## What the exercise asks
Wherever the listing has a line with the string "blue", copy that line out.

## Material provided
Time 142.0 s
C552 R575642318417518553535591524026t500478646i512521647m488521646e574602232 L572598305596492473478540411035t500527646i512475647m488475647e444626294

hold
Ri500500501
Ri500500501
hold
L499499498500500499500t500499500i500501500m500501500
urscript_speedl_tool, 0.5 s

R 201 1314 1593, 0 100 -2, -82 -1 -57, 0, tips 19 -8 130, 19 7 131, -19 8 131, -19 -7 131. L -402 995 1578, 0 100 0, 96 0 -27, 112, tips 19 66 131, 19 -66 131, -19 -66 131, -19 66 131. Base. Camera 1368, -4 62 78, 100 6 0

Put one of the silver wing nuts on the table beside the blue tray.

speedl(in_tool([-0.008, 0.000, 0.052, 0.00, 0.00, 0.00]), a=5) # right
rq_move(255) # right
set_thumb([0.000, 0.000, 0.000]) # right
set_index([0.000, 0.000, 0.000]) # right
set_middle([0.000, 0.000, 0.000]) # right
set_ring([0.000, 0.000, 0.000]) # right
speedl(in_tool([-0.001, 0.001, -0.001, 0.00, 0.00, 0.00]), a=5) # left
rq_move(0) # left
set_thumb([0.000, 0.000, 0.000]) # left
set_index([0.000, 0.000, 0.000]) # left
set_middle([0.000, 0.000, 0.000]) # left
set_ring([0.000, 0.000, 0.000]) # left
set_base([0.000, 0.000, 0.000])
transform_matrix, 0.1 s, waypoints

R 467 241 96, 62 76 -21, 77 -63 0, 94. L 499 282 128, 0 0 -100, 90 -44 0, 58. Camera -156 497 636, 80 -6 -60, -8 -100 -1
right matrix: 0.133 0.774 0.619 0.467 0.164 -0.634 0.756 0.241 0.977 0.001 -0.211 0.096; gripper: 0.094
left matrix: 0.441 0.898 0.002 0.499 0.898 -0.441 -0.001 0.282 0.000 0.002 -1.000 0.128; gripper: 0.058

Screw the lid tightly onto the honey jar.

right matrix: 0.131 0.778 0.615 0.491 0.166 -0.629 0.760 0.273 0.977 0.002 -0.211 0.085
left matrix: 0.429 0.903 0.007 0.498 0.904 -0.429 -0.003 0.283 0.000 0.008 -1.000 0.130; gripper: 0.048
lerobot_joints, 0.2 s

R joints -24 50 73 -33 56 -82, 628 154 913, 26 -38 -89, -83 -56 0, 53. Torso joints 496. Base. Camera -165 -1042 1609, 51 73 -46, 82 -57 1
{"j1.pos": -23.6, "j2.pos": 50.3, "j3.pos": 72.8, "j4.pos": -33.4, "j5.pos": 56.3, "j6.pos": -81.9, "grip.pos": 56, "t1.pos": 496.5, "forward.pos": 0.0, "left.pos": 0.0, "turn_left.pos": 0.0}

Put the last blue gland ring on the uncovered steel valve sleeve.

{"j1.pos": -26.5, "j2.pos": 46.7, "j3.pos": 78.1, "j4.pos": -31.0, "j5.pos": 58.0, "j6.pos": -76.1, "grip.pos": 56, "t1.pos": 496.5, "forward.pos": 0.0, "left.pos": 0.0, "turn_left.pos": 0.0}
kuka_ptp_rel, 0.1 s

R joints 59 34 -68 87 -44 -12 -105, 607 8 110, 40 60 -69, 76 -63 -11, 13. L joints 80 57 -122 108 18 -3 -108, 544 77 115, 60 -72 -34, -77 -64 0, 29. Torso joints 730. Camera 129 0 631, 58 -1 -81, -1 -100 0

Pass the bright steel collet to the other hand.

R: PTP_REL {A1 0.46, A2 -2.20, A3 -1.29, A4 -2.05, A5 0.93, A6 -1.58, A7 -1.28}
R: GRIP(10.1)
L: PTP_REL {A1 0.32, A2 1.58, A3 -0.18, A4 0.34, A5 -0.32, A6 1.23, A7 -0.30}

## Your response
Put one of the silver wing nuts on the table beside the blue tray.
Put the last blue gland ring on the uncovered steel valve sleeve.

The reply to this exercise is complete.